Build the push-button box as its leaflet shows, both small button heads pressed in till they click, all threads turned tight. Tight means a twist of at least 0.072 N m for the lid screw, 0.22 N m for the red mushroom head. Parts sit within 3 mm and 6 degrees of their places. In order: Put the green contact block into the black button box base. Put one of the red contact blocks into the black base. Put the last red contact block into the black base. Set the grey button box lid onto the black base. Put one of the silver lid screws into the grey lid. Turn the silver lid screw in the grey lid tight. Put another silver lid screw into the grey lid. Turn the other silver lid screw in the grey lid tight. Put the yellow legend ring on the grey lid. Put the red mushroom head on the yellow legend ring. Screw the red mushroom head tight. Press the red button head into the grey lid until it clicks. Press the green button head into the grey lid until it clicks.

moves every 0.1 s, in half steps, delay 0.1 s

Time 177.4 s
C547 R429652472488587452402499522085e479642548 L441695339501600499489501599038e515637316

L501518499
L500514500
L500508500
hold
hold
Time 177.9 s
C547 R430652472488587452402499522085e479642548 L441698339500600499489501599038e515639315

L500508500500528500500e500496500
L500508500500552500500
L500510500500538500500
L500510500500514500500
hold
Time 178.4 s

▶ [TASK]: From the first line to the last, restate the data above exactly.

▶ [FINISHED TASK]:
Build the push-button box as its leaflet shows, both small button heads pressed in till they click, all threads turned tight. Tight means a twist of at least 0.072 N m for the lid screw, 0.22 N m for the red mushroom head. Parts sit within 3 mm and 6 degrees of their places. In order: Put the green contact block into the black button box base. Put one of the red contact blocks into the black base. Put the last red contact block into the black base. Set the grey button box lid onto the black base. Put one of the silver lid screws into the grey lid. Turn the silver lid screw in the grey lid tight. Put another silver lid screw into the grey lid. Turn the other silver lid screw in the grey lid tight. Put the yellow legend ring on the grey lid. Put the red mushroom head on the yellow legend ring. Screw the red mushroom head tight. Press the red button head into the grey lid until it clicks. Press the green button head into the grey lid until it clicks.

moves every 0.1 s, in half steps, delay 0.1 s

Time 177.4 s
C547 R429652472488587452402499522085e479642548 L441695339501600499489501599038e515637316

L501518499
L500514500
L500508500
hold
hold
Time 177.9 s
C547 R430652472488587452402499522085e479642548 L441698339500600499489501599038e515639315

L500508500500528500500e500496500
L500508500500552500500
L500510500500538500500
L500510500500514500500
hold
Time 178.4 s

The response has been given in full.